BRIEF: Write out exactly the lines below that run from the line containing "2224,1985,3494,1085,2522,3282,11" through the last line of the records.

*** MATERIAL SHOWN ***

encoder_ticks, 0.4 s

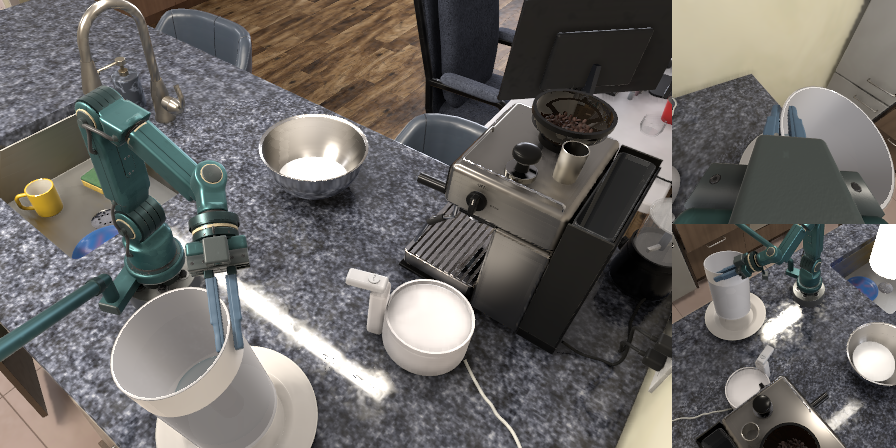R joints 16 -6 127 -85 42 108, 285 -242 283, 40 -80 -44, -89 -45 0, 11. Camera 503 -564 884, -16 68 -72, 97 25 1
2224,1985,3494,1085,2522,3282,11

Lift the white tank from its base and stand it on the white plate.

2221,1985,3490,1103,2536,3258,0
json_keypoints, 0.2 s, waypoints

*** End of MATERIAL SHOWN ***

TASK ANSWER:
2224,1985,3494,1085,2522,3282,11

Lift the white tank from its base and stand it on the white plate.

2221,1985,3490,1103,2536,3258,0
json_keypoints, 0.2 s, waypoints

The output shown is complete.